Live from Abu Dhabi Connect the World takes you on a journey across continents, investigating the stories that are changing our world.
The mystery of the missing Malaysia Airlines plane is much more than an aviation story. It is a human story involving 239 people and their families.
Becky speaks about some of the passengers on board the aircraft, and also spoke to psychologist James Thompson about how the families must be coping during this terrible time.
He identified the key problem, the fear of the unknown throughout this uncertainty: "I think to mourn someone when you don't have their body is hard enough, but here what we have is something worse, which is a long time in which you can build up hope."
See the rest of their interview above.
Would you buy a kidney on the black market if your life depended on it? Would you sell one, if it meant you could buy food for your family?
One of the miracles of modern medicine is that we can save a dying person's life with another's organ. Every year thousands of organs are bought and sold on a flourishing UK black market, with a single body part selling for up to $200,000.
However, current donations only meet 10% of demand.
A new documentary, 'Tales from the Organ Trade', examines this million dollar industry, and the heart-rendering decisions of eight buyers and sellers
Becky spoke to director Ric Esther Bienstock, who said that in these life-or-death conundrums, there are no simple answers. "I'm not saying it's right, I'm saying you have to understand the driving forces. What I see happening is the authorities and the medical establishment just talking about cracking down on the black market without providing solutions."

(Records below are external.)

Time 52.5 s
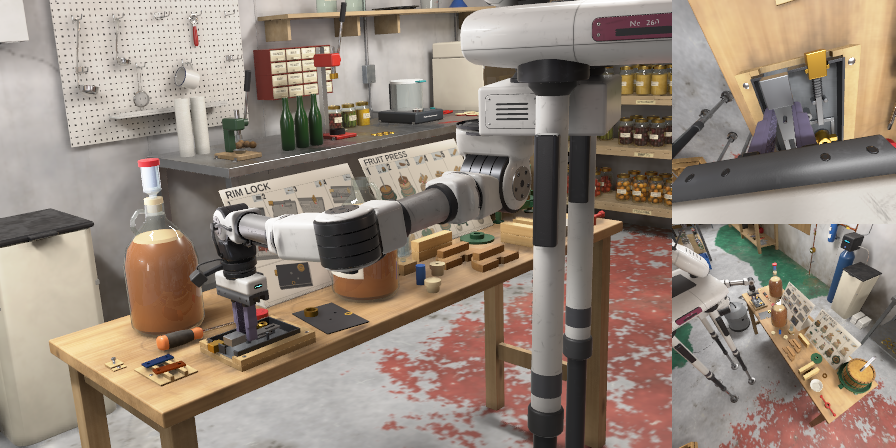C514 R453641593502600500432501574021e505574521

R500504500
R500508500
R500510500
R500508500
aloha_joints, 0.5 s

To find out more about this subject, Becky spoke to Nancy Scheper-Hughes, a professor at the University of California, Berkeley, and Janet Radcliffe-Richards, a professor at Oxford University, who both presented contrasting views.
Madeleine McCann disappeared in May 2007 in Portugal sparking one of the most high-profile missing child cases in history.

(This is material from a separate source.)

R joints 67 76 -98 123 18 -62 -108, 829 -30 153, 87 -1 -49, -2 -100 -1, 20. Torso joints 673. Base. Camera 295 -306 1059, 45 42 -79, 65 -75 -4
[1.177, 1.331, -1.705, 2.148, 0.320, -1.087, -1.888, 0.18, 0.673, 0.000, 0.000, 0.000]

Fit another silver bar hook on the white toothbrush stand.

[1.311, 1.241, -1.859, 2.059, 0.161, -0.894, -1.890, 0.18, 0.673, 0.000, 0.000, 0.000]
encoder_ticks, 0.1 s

Now British police have identified a new person of interest.
Tanned, with dark hair, unshaven and smelling of tobacco and aftershave, the new suspect is thought to have committed a string of break-ins and sexual assaults not far from where Madeleine disappeared
Though this man assaulted five British girls, all aged 10 or less between 2004 and 2006, he has never been found.

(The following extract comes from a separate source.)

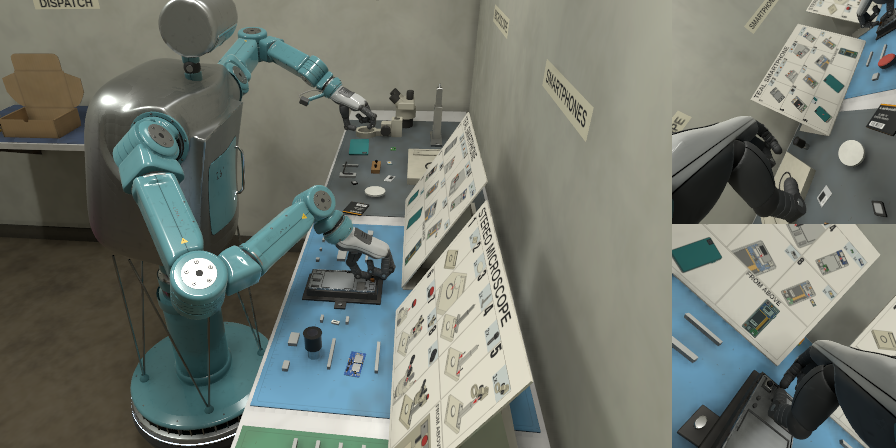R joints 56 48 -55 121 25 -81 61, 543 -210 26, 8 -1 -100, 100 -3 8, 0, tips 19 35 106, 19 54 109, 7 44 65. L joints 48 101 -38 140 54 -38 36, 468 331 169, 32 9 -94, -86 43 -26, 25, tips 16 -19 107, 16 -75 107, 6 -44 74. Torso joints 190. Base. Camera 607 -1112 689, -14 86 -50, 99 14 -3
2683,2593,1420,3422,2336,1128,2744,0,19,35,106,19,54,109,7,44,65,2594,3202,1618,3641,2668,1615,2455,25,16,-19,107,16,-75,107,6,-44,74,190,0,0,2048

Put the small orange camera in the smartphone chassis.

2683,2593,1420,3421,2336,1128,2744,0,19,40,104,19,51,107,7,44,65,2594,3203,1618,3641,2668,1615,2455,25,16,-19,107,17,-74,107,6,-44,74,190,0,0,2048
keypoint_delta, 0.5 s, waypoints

He's not the only person still being searched for by the police. With Detective Chief Inspector Andy Redwood of the London Metropolitan Police emphasizing that "it's very important for us to understand and identify who this offender is," there are six other individuals that police want to speak to in connection to the case.
Becky asked criminologist and child protection expert Mark Williams-Thomas how he felt about this new development. He said that although it's wide, "if anyone did know this person they'd be able to come forward." He also emphasized that the issues with solving the case go further than just eliminating suspects. "The problem is the relationship between the Portuguese and the British police is one that is at best difficult, because there is not a communication level that is really open." And, he adds, "The only people that will solve this will be the people in Portugal."
On what this means for the McCann's, Williams-Thomas said that any move forward was positive for them. "Gerry and Kate live to the hope that one day they will find out. They will never give up."